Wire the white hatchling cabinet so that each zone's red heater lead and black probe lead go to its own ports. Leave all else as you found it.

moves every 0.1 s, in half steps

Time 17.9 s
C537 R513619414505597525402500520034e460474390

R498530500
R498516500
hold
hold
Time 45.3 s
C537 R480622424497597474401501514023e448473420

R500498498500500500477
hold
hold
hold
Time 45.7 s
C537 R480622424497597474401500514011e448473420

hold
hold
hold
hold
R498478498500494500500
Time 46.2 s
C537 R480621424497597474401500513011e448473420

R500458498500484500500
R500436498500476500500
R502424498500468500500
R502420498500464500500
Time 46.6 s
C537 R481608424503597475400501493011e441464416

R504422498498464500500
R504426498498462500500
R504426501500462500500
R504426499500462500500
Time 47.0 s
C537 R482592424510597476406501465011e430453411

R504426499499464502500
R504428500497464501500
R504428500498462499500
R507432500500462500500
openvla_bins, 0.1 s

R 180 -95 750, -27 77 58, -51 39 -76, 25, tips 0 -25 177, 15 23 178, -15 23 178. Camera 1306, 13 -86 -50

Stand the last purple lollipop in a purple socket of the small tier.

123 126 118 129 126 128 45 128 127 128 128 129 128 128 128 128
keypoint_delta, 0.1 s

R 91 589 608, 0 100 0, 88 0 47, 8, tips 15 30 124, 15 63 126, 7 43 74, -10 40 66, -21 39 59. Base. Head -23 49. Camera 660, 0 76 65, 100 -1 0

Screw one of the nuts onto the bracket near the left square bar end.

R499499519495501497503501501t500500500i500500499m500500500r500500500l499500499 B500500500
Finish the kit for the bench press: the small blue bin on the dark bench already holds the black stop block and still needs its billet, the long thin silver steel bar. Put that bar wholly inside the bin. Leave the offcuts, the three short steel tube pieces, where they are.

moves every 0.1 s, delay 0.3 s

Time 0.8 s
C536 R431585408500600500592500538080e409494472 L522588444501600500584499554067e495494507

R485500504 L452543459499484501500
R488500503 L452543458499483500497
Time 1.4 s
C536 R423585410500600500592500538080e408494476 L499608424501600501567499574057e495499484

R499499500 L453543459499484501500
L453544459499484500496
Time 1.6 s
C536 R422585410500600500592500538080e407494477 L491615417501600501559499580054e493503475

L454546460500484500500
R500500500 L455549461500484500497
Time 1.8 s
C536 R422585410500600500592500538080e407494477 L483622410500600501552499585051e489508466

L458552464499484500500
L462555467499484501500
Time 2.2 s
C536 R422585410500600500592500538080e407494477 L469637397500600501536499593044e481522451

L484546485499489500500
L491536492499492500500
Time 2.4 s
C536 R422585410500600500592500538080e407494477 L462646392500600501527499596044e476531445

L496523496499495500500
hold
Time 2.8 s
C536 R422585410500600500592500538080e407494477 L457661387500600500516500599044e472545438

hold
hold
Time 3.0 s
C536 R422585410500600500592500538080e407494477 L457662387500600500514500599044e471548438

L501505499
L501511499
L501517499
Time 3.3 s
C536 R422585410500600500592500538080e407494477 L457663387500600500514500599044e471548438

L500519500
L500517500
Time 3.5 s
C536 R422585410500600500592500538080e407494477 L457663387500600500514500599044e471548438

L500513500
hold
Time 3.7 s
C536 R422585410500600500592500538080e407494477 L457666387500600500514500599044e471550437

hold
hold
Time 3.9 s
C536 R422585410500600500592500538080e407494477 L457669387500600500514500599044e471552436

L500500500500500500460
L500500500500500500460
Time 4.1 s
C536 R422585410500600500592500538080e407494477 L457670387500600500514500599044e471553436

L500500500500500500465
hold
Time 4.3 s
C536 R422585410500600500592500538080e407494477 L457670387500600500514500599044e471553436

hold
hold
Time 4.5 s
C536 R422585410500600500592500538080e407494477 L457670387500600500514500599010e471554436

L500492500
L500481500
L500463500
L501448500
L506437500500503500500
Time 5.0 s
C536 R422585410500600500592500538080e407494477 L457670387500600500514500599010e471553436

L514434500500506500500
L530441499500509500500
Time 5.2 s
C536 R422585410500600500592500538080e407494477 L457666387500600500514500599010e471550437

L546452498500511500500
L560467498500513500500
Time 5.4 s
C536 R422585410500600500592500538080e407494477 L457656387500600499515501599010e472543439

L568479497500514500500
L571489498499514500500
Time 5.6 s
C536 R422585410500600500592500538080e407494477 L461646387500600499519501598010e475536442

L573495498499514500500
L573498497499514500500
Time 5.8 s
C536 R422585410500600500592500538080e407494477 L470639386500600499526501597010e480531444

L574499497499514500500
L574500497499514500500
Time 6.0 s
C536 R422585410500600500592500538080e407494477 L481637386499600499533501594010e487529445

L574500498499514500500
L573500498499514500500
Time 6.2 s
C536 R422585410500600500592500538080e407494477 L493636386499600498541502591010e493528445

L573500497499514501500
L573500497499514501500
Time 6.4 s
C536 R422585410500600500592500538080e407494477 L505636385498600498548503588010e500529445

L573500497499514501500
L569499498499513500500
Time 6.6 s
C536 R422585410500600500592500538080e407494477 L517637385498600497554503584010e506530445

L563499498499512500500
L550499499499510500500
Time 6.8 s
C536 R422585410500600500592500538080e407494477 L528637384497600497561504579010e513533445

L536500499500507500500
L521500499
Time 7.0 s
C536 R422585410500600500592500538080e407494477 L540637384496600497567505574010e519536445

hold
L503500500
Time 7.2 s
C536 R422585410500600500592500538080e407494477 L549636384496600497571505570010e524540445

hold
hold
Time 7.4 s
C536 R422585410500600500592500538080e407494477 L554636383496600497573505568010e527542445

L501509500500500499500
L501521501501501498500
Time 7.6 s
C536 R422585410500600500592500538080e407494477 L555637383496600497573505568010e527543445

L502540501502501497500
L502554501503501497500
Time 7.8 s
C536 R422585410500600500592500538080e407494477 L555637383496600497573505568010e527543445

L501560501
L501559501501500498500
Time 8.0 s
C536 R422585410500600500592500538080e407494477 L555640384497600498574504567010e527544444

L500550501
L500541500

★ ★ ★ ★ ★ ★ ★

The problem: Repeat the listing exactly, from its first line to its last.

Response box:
Wire the white hatchling cabinet so that each zone's red heater lead and black probe lead go to its own ports. Leave all else as you found it.

moves every 0.1 s, in half steps

Time 17.9 s
C537 R513619414505597525402500520034e460474390

R498530500
R498516500
hold
hold
Time 45.3 s
C537 R480622424497597474401501514023e448473420

R500498498500500500477
hold
hold
hold
Time 45.7 s
C537 R480622424497597474401500514011e448473420

hold
hold
hold
hold
R498478498500494500500
Time 46.2 s
C537 R480621424497597474401500513011e448473420

R500458498500484500500
R500436498500476500500
R502424498500468500500
R502420498500464500500
Time 46.6 s
C537 R481608424503597475400501493011e441464416

R504422498498464500500
R504426498498462500500
R504426501500462500500
R504426499500462500500
Time 47.0 s
C537 R482592424510597476406501465011e430453411

R504426499499464502500
R504428500497464501500
R504428500498462499500
R507432500500462500500
openvla_bins, 0.1 s

R 180 -95 750, -27 77 58, -51 39 -76, 25, tips 0 -25 177, 15 23 178, -15 23 178. Camera 1306, 13 -86 -50

Stand the last purple lollipop in a purple socket of the small tier.

123 126 118 129 126 128 45 128 127 128 128 129 128 128 128 128
keypoint_delta, 0.1 s

R 91 589 608, 0 100 0, 88 0 47, 8, tips 15 30 124, 15 63 126, 7 43 74, -10 40 66, -21 39 59. Base. Head -23 49. Camera 660, 0 76 65, 100 -1 0

Screw one of the nuts onto the bracket near the left square bar end.

R499499519495501497503501501t500500500i500500499m500500500r500500500l499500499 B500500500
Finish the kit for the bench press: the small blue bin on the dark bench already holds the black stop block and still needs its billet, the long thin silver steel bar. Put that bar wholly inside the bin. Leave the offcuts, the three short steel tube pieces, where they are.

moves every 0.1 s, delay 0.3 s

Time 0.8 s
C536 R431585408500600500592500538080e409494472 L522588444501600500584499554067e495494507

R485500504 L452543459499484501500
R488500503 L452543458499483500497
Time 1.4 s
C536 R423585410500600500592500538080e408494476 L499608424501600501567499574057e495499484

R499499500 L453543459499484501500
L453544459499484500496
Time 1.6 s
C536 R422585410500600500592500538080e407494477 L491615417501600501559499580054e493503475

L454546460500484500500
R500500500 L455549461500484500497
Time 1.8 s
C536 R422585410500600500592500538080e407494477 L483622410500600501552499585051e489508466

L458552464499484500500
L462555467499484501500
Time 2.2 s
C536 R422585410500600500592500538080e407494477 L469637397500600501536499593044e481522451

L484546485499489500500
L491536492499492500500
Time 2.4 s
C536 R422585410500600500592500538080e407494477 L462646392500600501527499596044e476531445

L496523496499495500500
hold
Time 2.8 s
C536 R422585410500600500592500538080e407494477 L457661387500600500516500599044e472545438

hold
hold
Time 3.0 s
C536 R422585410500600500592500538080e407494477 L457662387500600500514500599044e471548438

L501505499
L501511499
L501517499
Time 3.3 s
C536 R422585410500600500592500538080e407494477 L457663387500600500514500599044e471548438

L500519500
L500517500
Time 3.5 s
C536 R422585410500600500592500538080e407494477 L457663387500600500514500599044e471548438

L500513500
hold
Time 3.7 s
C536 R422585410500600500592500538080e407494477 L457666387500600500514500599044e471550437

hold
hold
Time 3.9 s
C536 R422585410500600500592500538080e407494477 L457669387500600500514500599044e471552436

L500500500500500500460
L500500500500500500460
Time 4.1 s
C536 R422585410500600500592500538080e407494477 L457670387500600500514500599044e471553436

L500500500500500500465
hold
Time 4.3 s
C536 R422585410500600500592500538080e407494477 L457670387500600500514500599044e471553436

hold
hold
Time 4.5 s
C536 R422585410500600500592500538080e407494477 L457670387500600500514500599010e471554436

L500492500
L500481500
L500463500
L501448500
L506437500500503500500
Time 5.0 s
C536 R422585410500600500592500538080e407494477 L457670387500600500514500599010e471553436

L514434500500506500500
L530441499500509500500
Time 5.2 s
C536 R422585410500600500592500538080e407494477 L457666387500600500514500599010e471550437

L546452498500511500500
L560467498500513500500
Time 5.4 s
C536 R422585410500600500592500538080e407494477 L457656387500600499515501599010e472543439

L568479497500514500500
L571489498499514500500
Time 5.6 s
C536 R422585410500600500592500538080e407494477 L461646387500600499519501598010e475536442

L573495498499514500500
L573498497499514500500
Time 5.8 s
C536 R422585410500600500592500538080e407494477 L470639386500600499526501597010e480531444

L574499497499514500500
L574500497499514500500
Time 6.0 s
C536 R422585410500600500592500538080e407494477 L481637386499600499533501594010e487529445

L574500498499514500500
L573500498499514500500
Time 6.2 s
C536 R422585410500600500592500538080e407494477 L493636386499600498541502591010e493528445

L573500497499514501500
L573500497499514501500
Time 6.4 s
C536 R422585410500600500592500538080e407494477 L505636385498600498548503588010e500529445

L573500497499514501500
L569499498499513500500
Time 6.6 s
C536 R422585410500600500592500538080e407494477 L517637385498600497554503584010e506530445

L563499498499512500500
L550499499499510500500
Time 6.8 s
C536 R422585410500600500592500538080e407494477 L528637384497600497561504579010e513533445

L536500499500507500500
L521500499
Time 7.0 s
C536 R422585410500600500592500538080e407494477 L540637384496600497567505574010e519536445

hold
L503500500
Time 7.2 s
C536 R422585410500600500592500538080e407494477 L549636384496600497571505570010e524540445

hold
hold
Time 7.4 s
C536 R422585410500600500592500538080e407494477 L554636383496600497573505568010e527542445

L501509500500500499500
L501521501501501498500
Time 7.6 s
C536 R422585410500600500592500538080e407494477 L555637383496600497573505568010e527543445

L502540501502501497500
L502554501503501497500
Time 7.8 s
C536 R422585410500600500592500538080e407494477 L555637383496600497573505568010e527543445

L501560501
L501559501501500498500
Time 8.0 s
C536 R422585410500600500592500538080e407494477 L555640384497600498574504567010e527544444

L500550501
L500541500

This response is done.